Au final, ce pauvre pion était entré dans un jeu qu'il ne connaissait point, mais dont sa confiance aveugle lui avait murmurer dans ses rêves que cela lui permettrait de devenir un être exceptionnel. Mais dans la mort, tout est exceptionnel.
Le jeune homme demeurait seul dans cette grande pièce richement ornée, un grand verre de lait ainsi qu'une assiette contenant une part de brioche déposés devant lui. Les mains coincées entre ses jambes et les épaules rentrées, il contemplait avec timidité tout autour de lui, comme fasciné. Rarement il fut habitué à telle richesse, et ce simple fait le rendait terriblement mal à l'aise. Telle la mauvaise herbe au milieu d'un champ de roses, son cœur était serré par cette impression de salir ce somptueux tableau. Cela lui avait même coupé l'appétit.
Soudainement, une lueur attira son attention. Il leva rapidement les yeux, presque instinctivement, mais cela fut trop tard ; l'étrange projectile doré vint s'écraser mollement contre son front. La douleur parcourut son crâne tel un éclair, laissant tous les muscles se contracter. Alors qu'il apposait sa main sur la zone meurtrie, son regard se posa au sol afin d'observer la pièce d'or faire quelques tours d'elle-même avant de se mourir statique sur le plancher.
« Vous n'êtes pas un combattant, vous. »
Angueran leva alors son regard, surpris, afin d'apercevoir cette plantureuse sombre dans l'encadrement de la porte, une autre pièce bougeant avec dextérité entre ses doigts. Il ne sut dans les premiers instants si c'était la beauté de cette femme ou la surprise de sa présence qui faisait battre son cœur avec une telle intensité. Ce qui demeurait sûr, c'est que ses yeux vairons le glaçaient sur place.

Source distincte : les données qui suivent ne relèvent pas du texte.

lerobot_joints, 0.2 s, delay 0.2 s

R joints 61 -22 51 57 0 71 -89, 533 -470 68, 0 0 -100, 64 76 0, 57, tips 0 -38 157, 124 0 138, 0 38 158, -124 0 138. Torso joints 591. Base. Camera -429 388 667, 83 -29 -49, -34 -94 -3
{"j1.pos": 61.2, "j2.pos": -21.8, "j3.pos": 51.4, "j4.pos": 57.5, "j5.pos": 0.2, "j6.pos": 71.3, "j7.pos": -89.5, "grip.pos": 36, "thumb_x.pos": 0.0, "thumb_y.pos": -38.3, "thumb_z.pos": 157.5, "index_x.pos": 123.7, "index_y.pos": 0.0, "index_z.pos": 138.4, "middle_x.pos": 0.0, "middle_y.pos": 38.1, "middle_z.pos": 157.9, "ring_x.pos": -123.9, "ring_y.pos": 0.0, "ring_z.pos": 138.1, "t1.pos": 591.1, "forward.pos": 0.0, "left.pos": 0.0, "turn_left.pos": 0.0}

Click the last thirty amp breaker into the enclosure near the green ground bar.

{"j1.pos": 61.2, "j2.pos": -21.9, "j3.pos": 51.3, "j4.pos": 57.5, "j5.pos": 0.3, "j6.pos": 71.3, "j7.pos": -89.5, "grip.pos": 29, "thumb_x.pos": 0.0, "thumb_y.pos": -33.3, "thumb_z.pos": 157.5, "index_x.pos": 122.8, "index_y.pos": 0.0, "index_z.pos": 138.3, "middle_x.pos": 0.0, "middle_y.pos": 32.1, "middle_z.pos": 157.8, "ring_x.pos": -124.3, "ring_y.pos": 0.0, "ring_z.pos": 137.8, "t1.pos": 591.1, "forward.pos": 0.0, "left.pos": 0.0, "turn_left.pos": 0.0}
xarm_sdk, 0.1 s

« Hmff... Non, ma Dame. Le Chevalier Iann de Rune doit m'apprendre justement le combat.
Répondit-il en se redressant, gêné.
— Pourquoi avoir quitté votre précédente voie ? »
Il demeura quelques instants en silence, fixant la sombre remettre la pièce dans sa bourse avant de s'adosser à la bibliothèque, avec un charme et une sensualité dignes de sa race. Il ne put s'empêcher de contempler sa peau ébène semblable à un velours de qualité, et ses formes dignes des statues de l'ancien temps. Comme un pauvre mortel faisant face à une déesse, son regard se détourna pour ne point lui porter préjudice.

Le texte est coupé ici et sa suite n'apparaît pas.